Она быстро его поцеловала. Сэм была непохожа на себя, спешила, пугалась. Как будто проснулась.
– Ты как? – спросил Линкольн.
– Да-а… Ничего. Угу… Нет, не знаю. Боже мой, я не знаю, что со мной… – Она встала с кресла и пошла вдоль стола, поднимая одну пластиковую чашку за другой и снова ставя их на место. – Я чувствую, что… готова.
– К чему готова?
Линкольн сел, стараясь сообразить, о чем это она. Луна еле светила, лица Сэм он не различал.
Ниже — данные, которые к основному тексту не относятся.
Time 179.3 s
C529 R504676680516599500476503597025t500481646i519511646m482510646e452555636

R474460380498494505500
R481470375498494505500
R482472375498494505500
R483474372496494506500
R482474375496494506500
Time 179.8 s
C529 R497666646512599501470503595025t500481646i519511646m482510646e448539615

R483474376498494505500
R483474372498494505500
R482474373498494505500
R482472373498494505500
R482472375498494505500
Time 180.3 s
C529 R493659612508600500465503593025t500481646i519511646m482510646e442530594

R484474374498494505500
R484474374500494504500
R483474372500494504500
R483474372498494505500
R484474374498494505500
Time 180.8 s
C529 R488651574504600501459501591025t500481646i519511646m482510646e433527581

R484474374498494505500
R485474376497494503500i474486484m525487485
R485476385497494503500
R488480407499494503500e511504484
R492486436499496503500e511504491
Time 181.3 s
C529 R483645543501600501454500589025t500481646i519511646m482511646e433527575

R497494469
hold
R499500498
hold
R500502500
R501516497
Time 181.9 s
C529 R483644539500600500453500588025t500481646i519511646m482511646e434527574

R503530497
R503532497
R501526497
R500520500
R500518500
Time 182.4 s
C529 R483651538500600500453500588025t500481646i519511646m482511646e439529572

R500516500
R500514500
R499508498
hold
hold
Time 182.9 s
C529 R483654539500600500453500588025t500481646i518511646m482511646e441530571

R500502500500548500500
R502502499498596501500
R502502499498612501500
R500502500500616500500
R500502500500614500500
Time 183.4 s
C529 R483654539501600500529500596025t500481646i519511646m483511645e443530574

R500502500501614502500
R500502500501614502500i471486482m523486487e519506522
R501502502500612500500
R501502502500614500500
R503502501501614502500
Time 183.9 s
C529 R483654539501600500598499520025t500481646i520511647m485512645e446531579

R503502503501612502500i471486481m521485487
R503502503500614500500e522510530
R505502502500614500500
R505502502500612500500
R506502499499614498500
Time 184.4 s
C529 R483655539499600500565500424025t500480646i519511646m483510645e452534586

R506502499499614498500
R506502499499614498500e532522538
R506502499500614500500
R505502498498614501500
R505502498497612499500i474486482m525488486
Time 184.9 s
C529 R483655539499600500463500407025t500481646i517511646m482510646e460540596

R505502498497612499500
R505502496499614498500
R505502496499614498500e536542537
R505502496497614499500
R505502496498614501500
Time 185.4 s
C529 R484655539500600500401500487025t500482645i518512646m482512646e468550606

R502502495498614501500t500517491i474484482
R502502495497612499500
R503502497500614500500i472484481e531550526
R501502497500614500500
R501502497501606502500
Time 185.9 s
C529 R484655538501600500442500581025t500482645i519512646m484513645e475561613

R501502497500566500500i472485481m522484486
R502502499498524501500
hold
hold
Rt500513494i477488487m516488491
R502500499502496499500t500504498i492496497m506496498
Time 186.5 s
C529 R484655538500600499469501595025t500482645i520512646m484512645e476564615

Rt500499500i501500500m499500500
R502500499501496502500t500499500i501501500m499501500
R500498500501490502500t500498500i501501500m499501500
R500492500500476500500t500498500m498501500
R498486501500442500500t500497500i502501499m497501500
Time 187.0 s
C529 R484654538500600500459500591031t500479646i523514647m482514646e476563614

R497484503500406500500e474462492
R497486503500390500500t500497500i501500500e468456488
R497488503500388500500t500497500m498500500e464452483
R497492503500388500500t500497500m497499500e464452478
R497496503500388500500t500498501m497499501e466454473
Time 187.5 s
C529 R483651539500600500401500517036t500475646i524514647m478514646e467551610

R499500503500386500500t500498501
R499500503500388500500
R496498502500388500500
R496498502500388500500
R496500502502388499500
– Готова все поменять, – ответила она и, присев на столик для пикника, принялась перебирать на нем ленточки. – Я чувствую, что все уже как будто изменилось. Ну вот, например, я думала, что будет очень грустно прощаться со всеми. Думала, что разревусь, а не проронила ни слезинки. Мне вообще не хотелось плакать. Мне петь хотелось. Хотелось сказать: «Ну да. Да! Ну, до свидания!» Не то чтобы «счастливо оставаться», а просто – «до свидания». Я готова к новым людям, – продолжала она, подбросив ленточки в воздух. – Через два дня я буду ходить по улицам и не увижу ни одного знакомого лица. Все будут для меня совсем-совсем новыми. Как сказать… совсем свежими, с большим потенциалом. Да, с одним только потенциалом. Я не буду о них ничего знать. И никто не будет действовать мне на нервы.